HOLLAND, Mich — On the open waters of Lake Michigan, a group of men hatched an idea that helped make sure kids across the West Ottawa Public Schools district were fed.
"I'm a charter captain in the summer," said second grade teacher Jeff Gaul.
"Our friend Rick, who is a member at our church, wanted to learn more about fishing. He would take me out with him and I would teach him how to fish for salmon out on the big lake."
But as any angler will tell you, there's a lot of downtime when you're out on the water.
"So you start talking about life and things, and Rick always had this comment of, 'I've been very blessed in my life, and I want to give things back to the community.

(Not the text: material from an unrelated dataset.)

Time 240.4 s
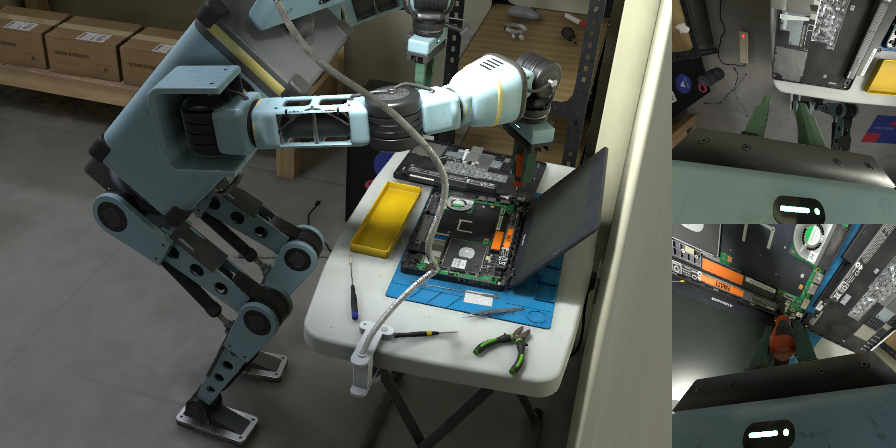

I'm at the stage of my life where I feel I can do that.' So we just started having those conversations about helping the community," Jeff said.
Rick told Jeff he wanted to help West Ottawa students in particular. And for Jeff, the idea of paying off school lunch debt was at the top of the list for this school year.
"The federal government stopped their COVID funds for free lunches for all students. So you have to fill out paperwork and you can qualify for free and reduced lunch, but it went back to you have to pay for your son or daughter's school lunch again," Jeff said.
The men, along with pastor Nate Schipper, took the idea to the congregation at Fellowship Church in Holland. They were hooked. So they reached out to the district's director of food service, Jenna Stamp.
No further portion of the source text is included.